Em que pese a parte exequente ter manejado a ação no local de pagamento constante do título, verifica-se que a parte executada tem domicílio em outra Unidade da Federação, qual seja, Águas Lindas de Goiás/GO.
Com efeito, a propositura de ação no foro de domicílio do executado, sendo o mesmo local da situação dos bens sujeitos à expropriação, resulta na otimização da prestação jurisdicional.
Ademais, em consonância com o disposto no art. 781, inciso I, do Código de Processo Civil, a execução deve ser proposta no foro de domicílio do executado.
Prevalece, pois, a regra acima descrita, de que a ação deve ser proposta no foro de domicílio da parte executada. (ÁGUAS LINDAS DE GOIÁS/GO).
Ainda que se configure uma relação de consumo, o Superior Tribunal de Justiça tem entendimento pacificado no sentido de que, sendo o consumidor réu na ação, a competência do foro de seu domicílio é de natureza absoluta, possibilitando o reconhecimento de ofício.
Confiram-se: “Tratando-se de relação de consumo, na qual a competência para julgamento da demanda é de natureza absoluta, deve a ação ser interposta no domicílio do consumidor. (AgInt no AREsp 144023/SP, Rel.
Ministra Nancy Andrighi, Terceira Turma, DJe 23.4.2020)”. “Quando o consumidor figura no polo passivo da demanda, esta Corte Superior adota o caráter absoluto da competência territorial, permitindo a declinação de ofício da competência, afastando o disposto no enunciado da Súmula 33/STJ. (AgRg no AREsp 589.832/RS, Rel.
Ministro MARCO BUZZI, Quarta Turma, julgado em 19/05/2015.
DJe 27.05.2015) Nesse contexto, diversamente do que ocorre na lei processual civil, a referida Lei dos Juizados, no art. 51, inciso III, contempla a hipótese de extinção do processo sem julgamento de mérito quando for reconhecida a incompetência territorial.
Outrossim, "A competência do procedimento previsto na Lei 9.099/95 não vai além dos limites territoriais da circunscrição judicial onde foi instituído, mantido o seu principal objetivo que é o de solucionar litígios da comunidade, evitando impor às partes um ônus excessivo para reclamar ou se defender em juízo." (ACJ nº 2002.01.1.000829-0. Órgão Julgador: 1ª Turma Recursal dos Juizados Especiais Cíveis e Criminais do Distrito Federal.
Relator: Gilberto Pereira de Oliveira Souza.
Publicação no DJU: 28/08/2002. p. 93).
Como se observa, a parte executada tem domicílio em outro Estado da Federação.
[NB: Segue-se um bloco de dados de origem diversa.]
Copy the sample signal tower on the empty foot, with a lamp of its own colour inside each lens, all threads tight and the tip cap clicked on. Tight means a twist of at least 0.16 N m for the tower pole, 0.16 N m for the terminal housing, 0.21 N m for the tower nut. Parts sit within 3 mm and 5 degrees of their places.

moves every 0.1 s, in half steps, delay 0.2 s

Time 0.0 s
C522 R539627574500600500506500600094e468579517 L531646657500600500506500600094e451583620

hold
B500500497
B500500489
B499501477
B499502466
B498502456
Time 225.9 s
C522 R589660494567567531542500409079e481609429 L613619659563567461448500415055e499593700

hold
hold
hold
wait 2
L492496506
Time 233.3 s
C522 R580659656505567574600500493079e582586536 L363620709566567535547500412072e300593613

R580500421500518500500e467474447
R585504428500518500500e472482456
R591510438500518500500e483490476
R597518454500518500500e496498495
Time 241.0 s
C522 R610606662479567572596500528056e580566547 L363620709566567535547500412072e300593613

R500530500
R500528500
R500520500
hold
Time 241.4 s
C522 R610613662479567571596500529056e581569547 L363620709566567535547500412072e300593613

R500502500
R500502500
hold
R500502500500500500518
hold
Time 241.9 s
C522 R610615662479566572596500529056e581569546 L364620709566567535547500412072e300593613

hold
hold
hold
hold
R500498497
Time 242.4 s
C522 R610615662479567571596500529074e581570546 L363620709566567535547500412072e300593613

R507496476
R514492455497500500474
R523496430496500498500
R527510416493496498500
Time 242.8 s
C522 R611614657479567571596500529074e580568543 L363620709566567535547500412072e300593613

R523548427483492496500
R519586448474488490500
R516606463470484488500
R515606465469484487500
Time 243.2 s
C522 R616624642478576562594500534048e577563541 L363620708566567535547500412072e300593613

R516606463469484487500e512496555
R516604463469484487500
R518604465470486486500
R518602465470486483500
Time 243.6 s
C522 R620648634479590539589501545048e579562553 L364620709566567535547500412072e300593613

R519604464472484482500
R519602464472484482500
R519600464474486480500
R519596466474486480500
Acerca da possibilidade de se reconhecer, de ofício, a incompetência, em casos assemelhados, trago à colação os seguintes julgados: "Competência... que, no caso, se estabelece pela regra prevista no artigo 4º da Lei nº 9.099/95.
Possibilidade, na hipótese, de reconhecer, de ofício, a incompetência do Juizado Especial Cível para processar a ação, cujo feito deve ser extinto sem adentrar no mérito." (Registro do Acórdão nº 160779.
Relatora: Juíza Leila Cristina Garbin Arlanch.
Publicação no DJU: 03/10/2002). "Em se tratando de Juizado Especial, nos termos do art. 51, inciso III, da Lei 9.099/95, é possível o conhecimento de ofício pelo juiz da incompetência..., extinguindo-se o processo sem julgamento do mérito." (ACJ nº 2002.01.1.040940-0. Órgão Julgador: 1ª Turma Cível dos Juizados Especiais Cíveis e Criminais do Distrito Federal.
Relator: José de Aquino Perpétuo.
Publicação no DJU: 06/11/2002. p. 93).
Não é outro o entendimento do FONAJE 89, in verbis: “A incompetência territorial pode ser reconhecida de ofício no sistema de juizados especiais cíveis (XVI Encontro – Rio de Janeiro/RJ)”.
Dessa forma, urge extinguir o feito sem julgamento de mérito, tendo em vista a incompetência deste Juízo para o seu processamento e julgamento.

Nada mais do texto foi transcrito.